A global semiconductor manufacturer specializing in analog, digital, logic, and power-management technologies needed a contactor to efficiently test a high-performance, high-pin-count CPU chip housed in a ceramic land grid array (LGA) package with gold-plated pads. The coarse pads on the chip’s LGA package too quickly wore down the noble metals and plating of the previous vendor’s spring-pin contactor with standard gold plating. Two customized contactor platings - one a palladium/silver-based cobalt mix plating, the other with a carbon-based material - were tested to stand up to the LGA’s gold-plated pads. The sockets were used in combination with an on-site evaluation to determine the most viable testing solution.
The chipmaker needed a contactor that would enable, and not preclude, sustained, high-volume production runs. The coarse pads on the chip’s LGA package wore down the noble metals and plating of the previous vendor’s spring-pin contactor with standard gold plating after 3,000 compressions. The friction allowed oxide formation at the point of contact, resulting in a non-conductive exchange that prevented the chipmaker from eliciting viable test feeds.

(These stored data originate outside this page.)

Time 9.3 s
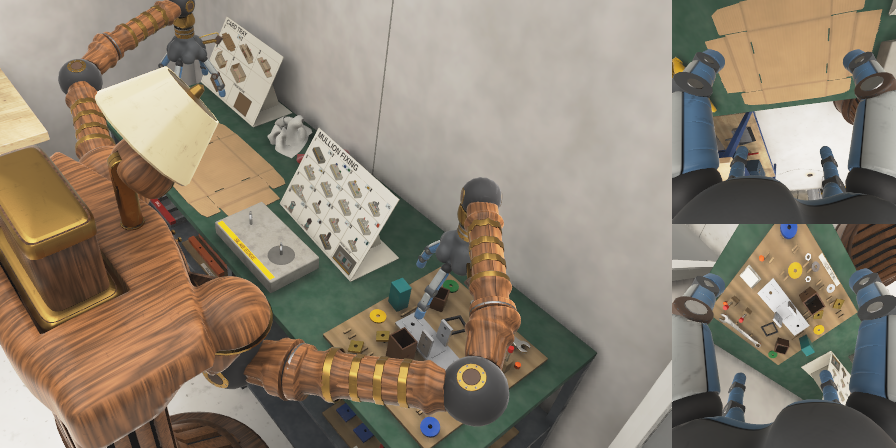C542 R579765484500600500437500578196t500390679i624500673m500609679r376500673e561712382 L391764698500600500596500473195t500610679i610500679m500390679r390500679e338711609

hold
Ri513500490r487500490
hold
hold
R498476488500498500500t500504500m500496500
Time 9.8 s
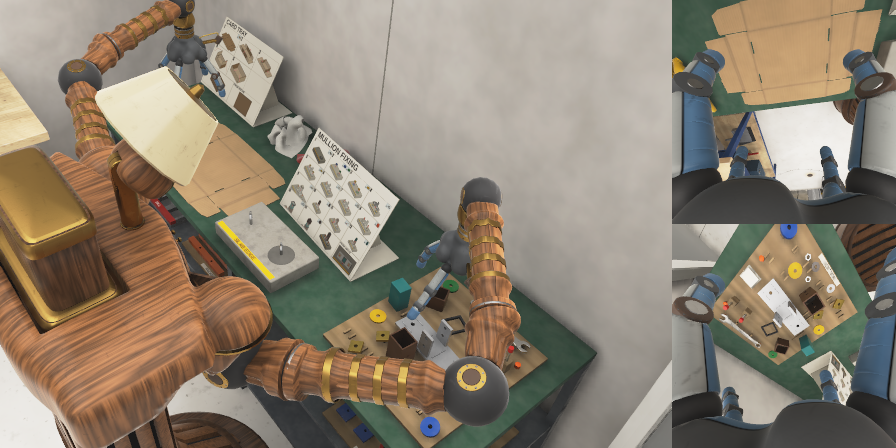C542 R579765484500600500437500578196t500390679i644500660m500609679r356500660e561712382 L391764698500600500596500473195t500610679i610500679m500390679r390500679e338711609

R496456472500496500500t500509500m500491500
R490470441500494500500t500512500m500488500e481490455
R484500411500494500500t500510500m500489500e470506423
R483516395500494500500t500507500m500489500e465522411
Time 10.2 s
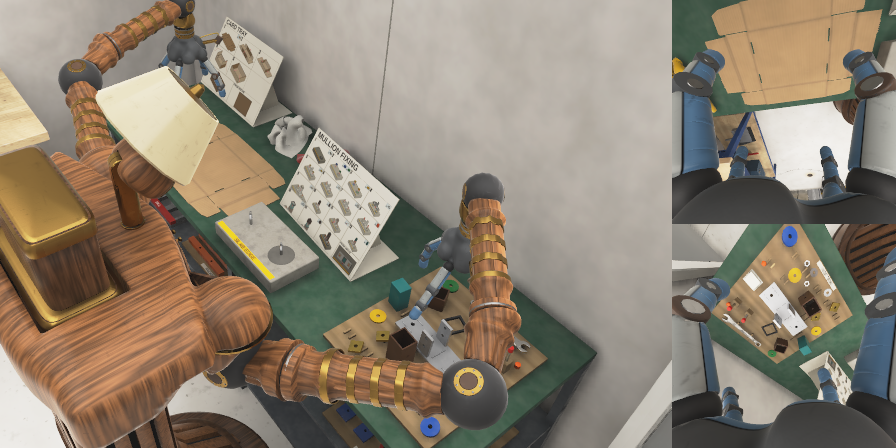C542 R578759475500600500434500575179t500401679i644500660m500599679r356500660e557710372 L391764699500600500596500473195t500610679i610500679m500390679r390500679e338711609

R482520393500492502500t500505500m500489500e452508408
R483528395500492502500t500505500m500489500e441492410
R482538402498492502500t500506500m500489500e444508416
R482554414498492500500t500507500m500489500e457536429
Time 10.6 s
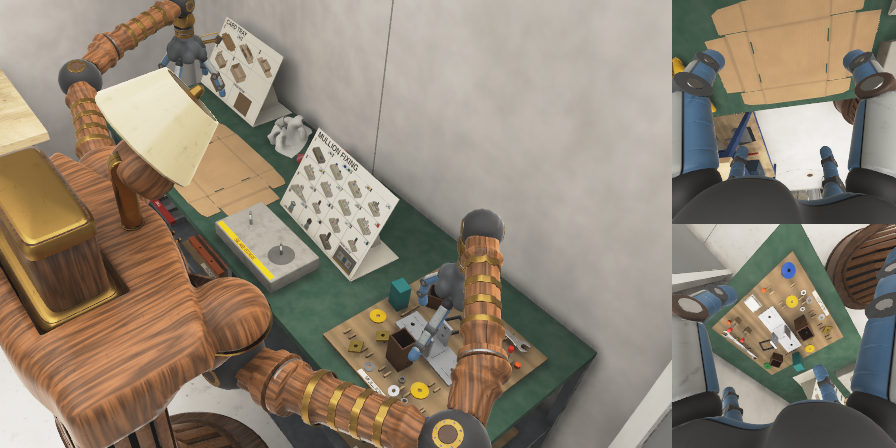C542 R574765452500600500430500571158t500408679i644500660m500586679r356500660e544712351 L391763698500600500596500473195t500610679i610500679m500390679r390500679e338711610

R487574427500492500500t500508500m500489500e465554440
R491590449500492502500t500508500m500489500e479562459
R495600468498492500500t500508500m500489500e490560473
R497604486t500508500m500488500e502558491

The chipmaker’s senior staff engineer charged with overseeing all production at the facility was unable to maintain production of the CPU chips. The abbreviated lifespan of his contactors effectively paralyzed production. With this package, the contactor did not allow production to move at any sort of reasonable pace.

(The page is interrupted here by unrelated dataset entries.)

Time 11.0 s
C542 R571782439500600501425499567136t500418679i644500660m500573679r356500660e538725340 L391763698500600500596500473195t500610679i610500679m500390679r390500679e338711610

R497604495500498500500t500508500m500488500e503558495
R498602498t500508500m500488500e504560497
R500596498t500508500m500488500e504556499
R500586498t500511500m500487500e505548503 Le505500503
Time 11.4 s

The senior engineer created a short-term solution as he contacted other vendors. He routinely stopped production on the CPU chip to clean the sockets, change out pins, and recalibrate the testing apparatus to extend the contactors’ lifespan before swapping them out altogether.

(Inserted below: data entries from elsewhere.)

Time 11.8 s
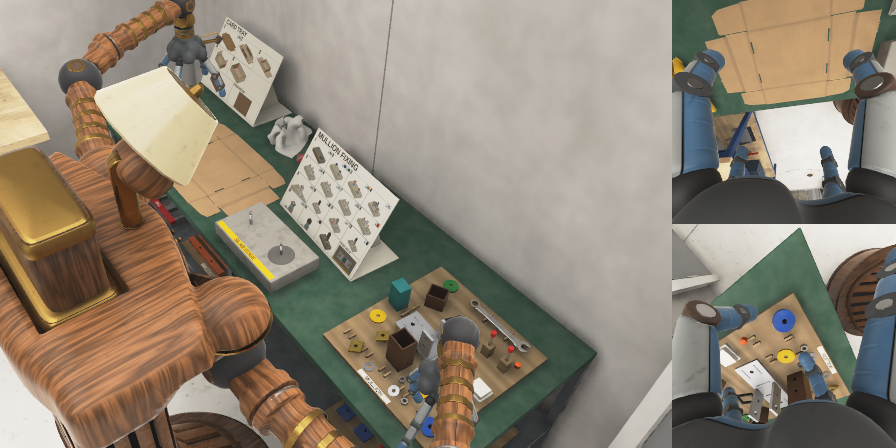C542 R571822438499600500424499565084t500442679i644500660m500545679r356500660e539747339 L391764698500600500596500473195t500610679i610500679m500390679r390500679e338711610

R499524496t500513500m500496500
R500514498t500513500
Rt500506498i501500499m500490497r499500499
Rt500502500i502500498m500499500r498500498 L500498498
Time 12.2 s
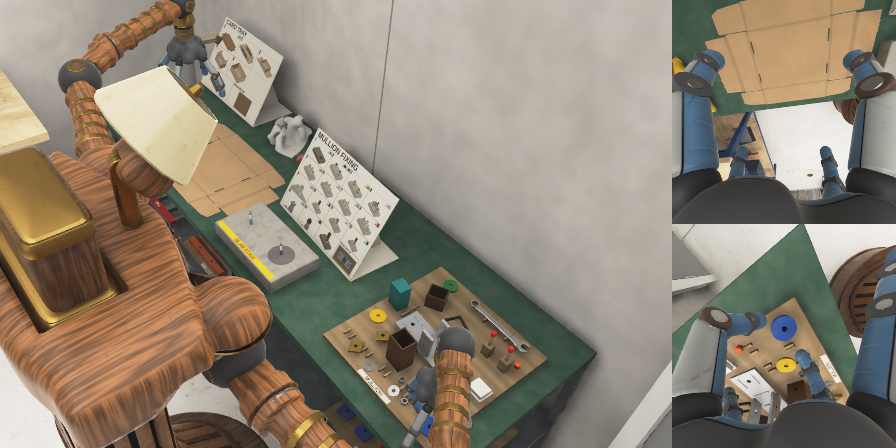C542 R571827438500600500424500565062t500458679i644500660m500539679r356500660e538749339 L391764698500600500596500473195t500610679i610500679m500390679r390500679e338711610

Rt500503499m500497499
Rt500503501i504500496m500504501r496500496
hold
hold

The semiconductor manufacturer’s engineer in charge of the situation ultimately installed sockets with palladium pins that didn’t last longer than the gold-plated spring pins. The density of palladium on the pins was relatively low, making the plating too weak to face the LGA package for extended runs.
Figure 1. Contactors in the socketing solution were able to withstand the rough and hard gold-plated package pads.
In the end, the ineffective contactors and the makeshift solution the senior engineer was compelled to implement idled large capital equipment investments at the chipmaker - including robotic handlers and testers at various stations - and resulted in low yields of the CPU chip.
The Solution
Two customized contactor platings that met production requirements and specifications for the ceramic LGA package with gold-plated pads were tested in a trial case. One of the sockets uses pins with a palladium/silver-based cobalt mix. The second socket solution uses pins with an experimental carbon-based material.
Engineers worked on-site with the chipmaker for eight weeks to qualify these solutions. Steps included analysis of the chipmaker’s statistical database to identify the testing parameters required by its CPU client, and testing the contactors to ensure they could accommodate the chipmaker’s production volume.
The engineers used the statistical database to extrapolate - based on a representative evaluation-stage sample size - the contactors’ anticipated failure rate during production and the appropriate order volume based on the chipmaker’s goals. Essentially, the engineers used the database and a predictive statistical methodology to ensure the contactors’ production-level reliability and readiness, avoiding makeshift solutions in the future.
Weekly follow-on visits were implemented between the socket provider and chipmaker’s senior engineer, for in-depth statistical database review and to modify socket solutions and platings as needed. This was done to allow the products to be used with multiple packages, handlers, and devices.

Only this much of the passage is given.